To be conducted on the property.
13 Tivoli Place, South Yarra
Sunday 6th September 2009, commencing 12 noon.
On View in situation:
Saturday 29th August 1:00 pm to 5:00 pm
Sunday 30th August 1:00 pm to 5:00 pm
Wednesday 2nd September (Evening) 5:00 pm to 8:00 pm
Friday 4th September 1:00 pm to 5:00 pm
Saturday 5th September 10:00 am to 5:00 pm
Additional Viewing
Viewing is also available Monday 31st August – Friday 4th September by appointment. Please contact:
Contacts John Ainger (03)94282850, Geoff Fiske 0409367247 or Nick Denby 0400338344

Lot 286:
Ethel Carrick Fox. 1872-1952. Australia, Britain, France. Buying Flowers Signed 'Carrick Fox' lower left. Oil on canvas. 59 x 80 cm. Notes: Labels Verso read "Lucien Lefebvre-Foinet/19 Rue Vavin et rue Brea, Paris VI/Couleurs at Toiles Fines." "Buying Flowers - Carrick-Fox." Painted circa 1920's. Provenance: Purchased Joseph Brown Gallery, Autumn Exhibition 1973, Item Number 23. Original catalogue exhibited.
A major collection of Australian Colonial, Impressionist and Modernist Paintings and Pottery.
Artists include among others, Rupert Bunny, Frederick McCubbin, John Perceval, Ethel Carrick Fox, Emanuel Phillips Fox, Elioth Gruner, Walter Withers, John Glover, Abram-Louis Buvelot, John Peter Russell, Robert Johnson, Danila Vassillieff, William Gould, William Dobell, and important pottery by Klytie Pate.
The important collection was primarily purchased from Joseph Brown Gallery in the 1970s.
We will also be auctioning Mrs.
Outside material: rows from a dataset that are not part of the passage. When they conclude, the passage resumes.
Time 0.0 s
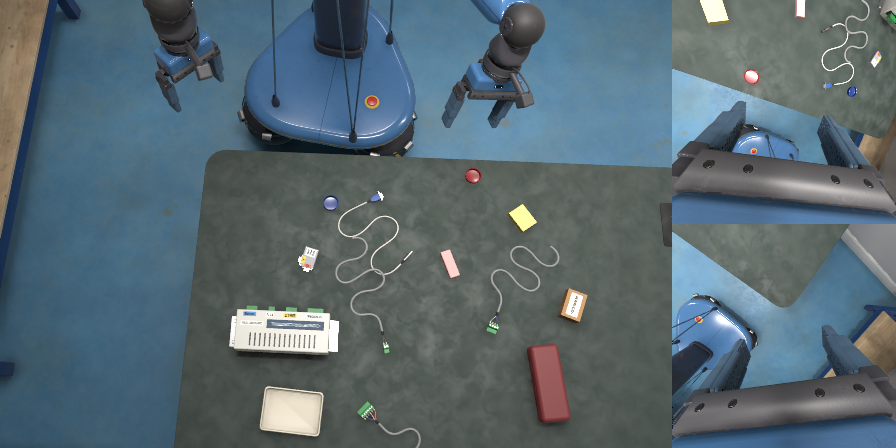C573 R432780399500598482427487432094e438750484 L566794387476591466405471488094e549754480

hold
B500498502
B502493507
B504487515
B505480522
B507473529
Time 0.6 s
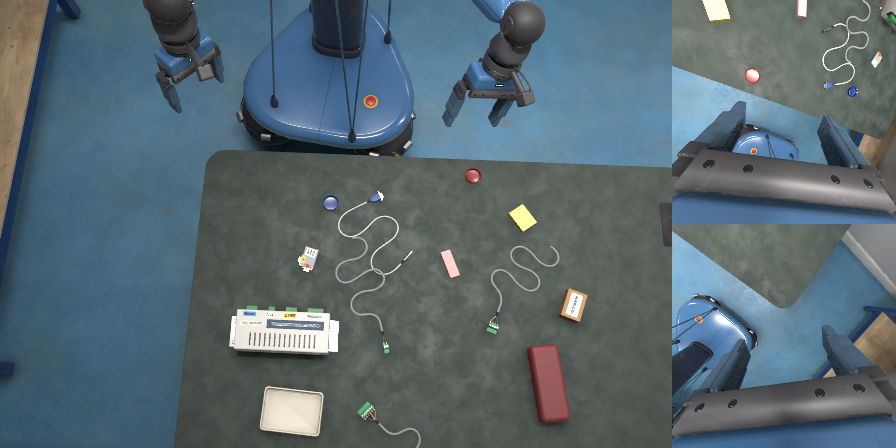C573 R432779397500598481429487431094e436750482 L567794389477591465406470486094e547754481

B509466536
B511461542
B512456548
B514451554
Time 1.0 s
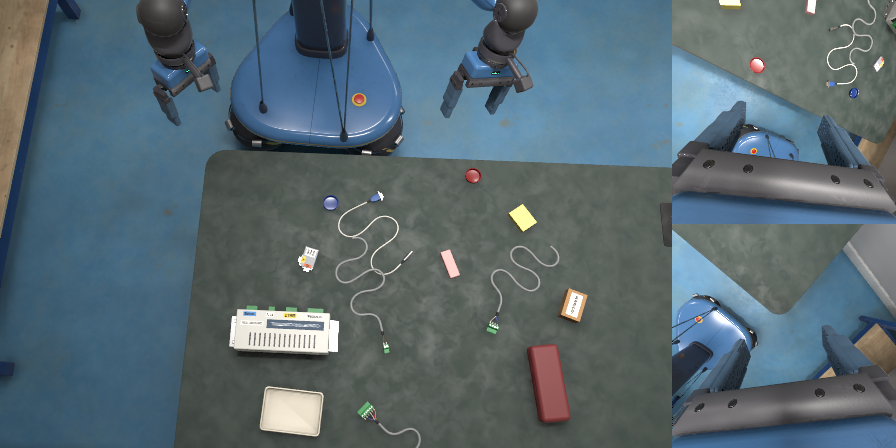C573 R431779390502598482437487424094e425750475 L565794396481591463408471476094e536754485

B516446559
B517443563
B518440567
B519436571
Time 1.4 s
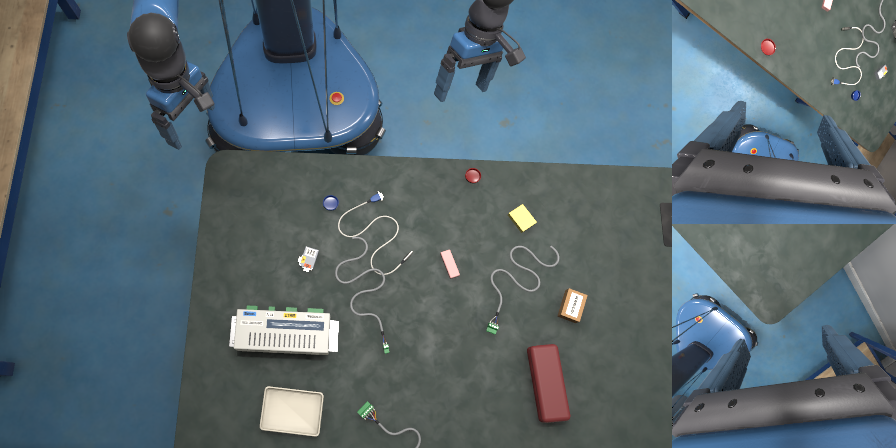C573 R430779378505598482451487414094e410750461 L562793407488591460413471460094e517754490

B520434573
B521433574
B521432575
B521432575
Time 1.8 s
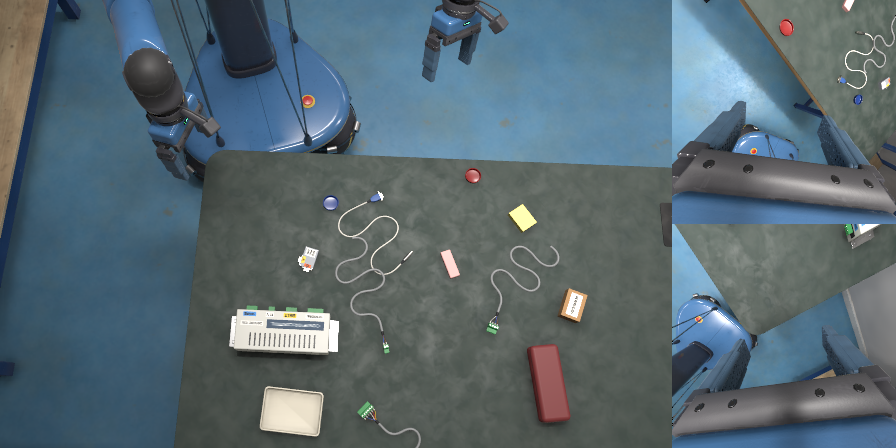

Kingston’s impressive antique furnishings, collected over five decades from Melbourne and London’s finest Antique dealers, including pieces from John W. Kenny, John D. Dunn and Kent Antiques.
Everything is being sold in situation, and is the sole property of the late Marjorie Kingston.
The daughter of Henry and Anne Tatnall, Marjorie May Kingston was born at their residence 23 Rubens Grove, Canterbury on 6th May 1918 and educated at Presbyterian Ladies College, East Melbourne, matriculating in 1936. Thereafter she became involved with the firm of Brooks Robinson, 59 Elizabeth Street, Melbourne, of which her father was Managing Director (1923-1957), and which was not only a major retailer of white goods, but also the pre-eminent manufacturer of stained glass in Australia.
From 1939 Marjorie regularly accompanied her father on his bi-annual visits to London where her free time was spent at the major Galleries and in the antique shops of Kensington Church Street and Chelsea, which nurtured what was to become her life long passion.
Marjorie’s father was elected to the Melbourne City Council, in 1944, as the representative for Hoddle Ward and for the ensuing fourteen years he served on the Council, she constantly assisted him and acted as his hostess. In 1972 she married Dr. Ronald Kingston, a distinguished Psychiatrist, who died in 2004.
Tivoli Place, South Yarra, which Marjorie herself purchased in 1968, had originally been the home of the renowned architect Harold Desbrowe-Annear. In 1926 he changed a simple Victorian cottage to his own taste by a number of alterations, including the building of a large salon with his inimitable windows, which to this day remain a dramatic feature of this unique house.
Marjorie’s house became the repository for her ever increasing eclectic collection of art, which ranges from the early Colonial artists such as Glover and the early Tasmanian portraits of her paternal ancestors, through to the impressionists and social realists, to the botanical artists of the late 20th century. Importantly she was a close friend and admirer of Dr. Joseph Brown AO OBE, whose advice influenced and guided her in her selection of paintings. Most of which she purchased at his seasonal Exhibitions. She consistently retained all receipts and catalogues pertaining to these purchases, as indeed was the case with her purchase of furniture, porcelain and silver.
Not withstanding her passion for art, Marjorie also amassed significant collections of antique furniture, porcelain and silver. In this respect her life long friendship with the noted Melbourne collector, the late John W Kenny, assisted her to make insightful decisions as to both quality and design in her acquisition of countless objects d’art.
We cordially invite you to view and participate in this outstanding and historically noteworthy auction.